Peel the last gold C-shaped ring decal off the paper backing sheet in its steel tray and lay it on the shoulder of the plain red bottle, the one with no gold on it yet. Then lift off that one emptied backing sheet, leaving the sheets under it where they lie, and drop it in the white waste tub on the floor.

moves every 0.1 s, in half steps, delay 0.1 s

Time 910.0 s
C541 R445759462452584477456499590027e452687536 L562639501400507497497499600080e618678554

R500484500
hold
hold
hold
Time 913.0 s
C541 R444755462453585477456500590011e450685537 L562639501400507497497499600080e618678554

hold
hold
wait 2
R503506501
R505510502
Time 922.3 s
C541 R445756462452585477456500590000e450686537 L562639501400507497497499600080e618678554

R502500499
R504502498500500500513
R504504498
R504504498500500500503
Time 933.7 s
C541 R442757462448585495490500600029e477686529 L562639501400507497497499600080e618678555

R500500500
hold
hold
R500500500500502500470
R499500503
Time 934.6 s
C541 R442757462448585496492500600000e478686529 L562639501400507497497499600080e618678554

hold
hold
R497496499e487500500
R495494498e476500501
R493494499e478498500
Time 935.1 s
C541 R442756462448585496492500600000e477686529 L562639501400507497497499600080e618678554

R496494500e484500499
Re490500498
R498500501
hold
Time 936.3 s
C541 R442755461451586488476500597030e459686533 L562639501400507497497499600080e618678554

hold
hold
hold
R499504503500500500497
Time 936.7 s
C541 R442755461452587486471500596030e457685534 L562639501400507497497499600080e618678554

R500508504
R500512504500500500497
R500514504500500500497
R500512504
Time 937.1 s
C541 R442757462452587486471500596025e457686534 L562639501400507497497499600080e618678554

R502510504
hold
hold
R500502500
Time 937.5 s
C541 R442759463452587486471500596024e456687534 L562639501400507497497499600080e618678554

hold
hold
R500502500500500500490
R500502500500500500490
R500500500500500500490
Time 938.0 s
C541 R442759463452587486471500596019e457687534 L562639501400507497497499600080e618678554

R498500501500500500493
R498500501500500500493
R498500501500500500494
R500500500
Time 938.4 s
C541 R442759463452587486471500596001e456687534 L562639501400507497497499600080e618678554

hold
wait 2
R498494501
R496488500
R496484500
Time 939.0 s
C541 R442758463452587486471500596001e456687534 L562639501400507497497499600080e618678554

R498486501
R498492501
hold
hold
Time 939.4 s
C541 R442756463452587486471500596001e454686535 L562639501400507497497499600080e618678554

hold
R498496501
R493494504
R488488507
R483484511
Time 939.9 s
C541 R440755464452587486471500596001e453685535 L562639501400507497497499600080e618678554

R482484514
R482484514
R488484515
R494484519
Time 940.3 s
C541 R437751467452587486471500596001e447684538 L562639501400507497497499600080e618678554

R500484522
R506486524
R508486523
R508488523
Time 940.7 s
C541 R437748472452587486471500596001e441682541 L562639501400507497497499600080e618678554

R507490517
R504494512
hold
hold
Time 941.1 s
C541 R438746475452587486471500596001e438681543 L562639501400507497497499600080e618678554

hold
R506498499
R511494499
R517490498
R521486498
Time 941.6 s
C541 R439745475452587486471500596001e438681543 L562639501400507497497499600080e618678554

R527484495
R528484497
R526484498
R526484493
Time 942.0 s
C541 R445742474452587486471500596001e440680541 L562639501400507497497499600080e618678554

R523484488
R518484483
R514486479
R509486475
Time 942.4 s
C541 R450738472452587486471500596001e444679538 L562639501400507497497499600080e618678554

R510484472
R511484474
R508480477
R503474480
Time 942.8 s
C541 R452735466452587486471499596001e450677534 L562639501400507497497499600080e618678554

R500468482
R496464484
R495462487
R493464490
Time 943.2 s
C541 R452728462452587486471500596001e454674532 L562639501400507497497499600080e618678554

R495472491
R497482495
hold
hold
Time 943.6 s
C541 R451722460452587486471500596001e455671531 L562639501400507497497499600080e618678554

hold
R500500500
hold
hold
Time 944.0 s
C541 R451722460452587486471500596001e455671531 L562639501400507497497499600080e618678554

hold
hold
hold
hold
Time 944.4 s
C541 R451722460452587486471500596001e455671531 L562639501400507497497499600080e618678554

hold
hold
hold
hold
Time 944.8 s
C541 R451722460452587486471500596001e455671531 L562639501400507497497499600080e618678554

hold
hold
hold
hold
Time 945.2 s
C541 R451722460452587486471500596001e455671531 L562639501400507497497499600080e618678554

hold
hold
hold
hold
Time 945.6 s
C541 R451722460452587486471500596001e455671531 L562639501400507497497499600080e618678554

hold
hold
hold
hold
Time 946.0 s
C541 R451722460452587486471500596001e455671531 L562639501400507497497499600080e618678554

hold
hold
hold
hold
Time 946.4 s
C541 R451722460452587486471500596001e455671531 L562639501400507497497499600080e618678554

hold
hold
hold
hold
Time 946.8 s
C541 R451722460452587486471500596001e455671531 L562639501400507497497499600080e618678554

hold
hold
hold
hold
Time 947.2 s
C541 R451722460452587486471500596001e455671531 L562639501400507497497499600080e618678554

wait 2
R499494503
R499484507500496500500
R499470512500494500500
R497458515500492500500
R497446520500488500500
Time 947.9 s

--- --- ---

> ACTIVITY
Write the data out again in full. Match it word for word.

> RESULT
Peel the last gold C-shaped ring decal off the paper backing sheet in its steel tray and lay it on the shoulder of the plain red bottle, the one with no gold on it yet. Then lift off that one emptied backing sheet, leaving the sheets under it where they lie, and drop it in the white waste tub on the floor.

moves every 0.1 s, in half steps, delay 0.1 s

Time 910.0 s
C541 R445759462452584477456499590027e452687536 L562639501400507497497499600080e618678554

R500484500
hold
hold
hold
Time 913.0 s
C541 R444755462453585477456500590011e450685537 L562639501400507497497499600080e618678554

hold
hold
wait 2
R503506501
R505510502
Time 922.3 s
C541 R445756462452585477456500590000e450686537 L562639501400507497497499600080e618678554

R502500499
R504502498500500500513
R504504498
R504504498500500500503
Time 933.7 s
C541 R442757462448585495490500600029e477686529 L562639501400507497497499600080e618678555

R500500500
hold
hold
R500500500500502500470
R499500503
Time 934.6 s
C541 R442757462448585496492500600000e478686529 L562639501400507497497499600080e618678554

hold
hold
R497496499e487500500
R495494498e476500501
R493494499e478498500
Time 935.1 s
C541 R442756462448585496492500600000e477686529 L562639501400507497497499600080e618678554

R496494500e484500499
Re490500498
R498500501
hold
Time 936.3 s
C541 R442755461451586488476500597030e459686533 L562639501400507497497499600080e618678554

hold
hold
hold
R499504503500500500497
Time 936.7 s
C541 R442755461452587486471500596030e457685534 L562639501400507497497499600080e618678554

R500508504
R500512504500500500497
R500514504500500500497
R500512504
Time 937.1 s
C541 R442757462452587486471500596025e457686534 L562639501400507497497499600080e618678554

R502510504
hold
hold
R500502500
Time 937.5 s
C541 R442759463452587486471500596024e456687534 L562639501400507497497499600080e618678554

hold
hold
R500502500500500500490
R500502500500500500490
R500500500500500500490
Time 938.0 s
C541 R442759463452587486471500596019e457687534 L562639501400507497497499600080e618678554

R498500501500500500493
R498500501500500500493
R498500501500500500494
R500500500
Time 938.4 s
C541 R442759463452587486471500596001e456687534 L562639501400507497497499600080e618678554

hold
wait 2
R498494501
R496488500
R496484500
Time 939.0 s
C541 R442758463452587486471500596001e456687534 L562639501400507497497499600080e618678554

R498486501
R498492501
hold
hold
Time 939.4 s
C541 R442756463452587486471500596001e454686535 L562639501400507497497499600080e618678554

hold
R498496501
R493494504
R488488507
R483484511
Time 939.9 s
C541 R440755464452587486471500596001e453685535 L562639501400507497497499600080e618678554

R482484514
R482484514
R488484515
R494484519
Time 940.3 s
C541 R437751467452587486471500596001e447684538 L562639501400507497497499600080e618678554

R500484522
R506486524
R508486523
R508488523
Time 940.7 s
C541 R437748472452587486471500596001e441682541 L562639501400507497497499600080e618678554

R507490517
R504494512
hold
hold
Time 941.1 s
C541 R438746475452587486471500596001e438681543 L562639501400507497497499600080e618678554

hold
R506498499
R511494499
R517490498
R521486498
Time 941.6 s
C541 R439745475452587486471500596001e438681543 L562639501400507497497499600080e618678554

R527484495
R528484497
R526484498
R526484493
Time 942.0 s
C541 R445742474452587486471500596001e440680541 L562639501400507497497499600080e618678554

R523484488
R518484483
R514486479
R509486475
Time 942.4 s
C541 R450738472452587486471500596001e444679538 L562639501400507497497499600080e618678554

R510484472
R511484474
R508480477
R503474480
Time 942.8 s
C541 R452735466452587486471499596001e450677534 L562639501400507497497499600080e618678554

R500468482
R496464484
R495462487
R493464490
Time 943.2 s
C541 R452728462452587486471500596001e454674532 L562639501400507497497499600080e618678554

R495472491
R497482495
hold
hold
Time 943.6 s
C541 R451722460452587486471500596001e455671531 L562639501400507497497499600080e618678554

hold
R500500500
hold
hold
Time 944.0 s
C541 R451722460452587486471500596001e455671531 L562639501400507497497499600080e618678554

hold
hold
hold
hold
Time 944.4 s
C541 R451722460452587486471500596001e455671531 L562639501400507497497499600080e618678554

hold
hold
hold
hold
Time 944.8 s
C541 R451722460452587486471500596001e455671531 L562639501400507497497499600080e618678554

hold
hold
hold
hold
Time 945.2 s
C541 R451722460452587486471500596001e455671531 L562639501400507497497499600080e618678554

hold
hold
hold
hold
Time 945.6 s
C541 R451722460452587486471500596001e455671531 L562639501400507497497499600080e618678554

hold
hold
hold
hold
Time 946.0 s
C541 R451722460452587486471500596001e455671531 L562639501400507497497499600080e618678554

hold
hold
hold
hold
Time 946.4 s
C541 R451722460452587486471500596001e455671531 L562639501400507497497499600080e618678554

hold
hold
hold
hold
Time 946.8 s
C541 R451722460452587486471500596001e455671531 L562639501400507497497499600080e618678554

hold
hold
hold
hold
Time 947.2 s
C541 R451722460452587486471500596001e455671531 L562639501400507497497499600080e618678554

wait 2
R499494503
R499484507500496500500
R499470512500494500500
R497458515500492500500
R497446520500488500500
Time 947.9 s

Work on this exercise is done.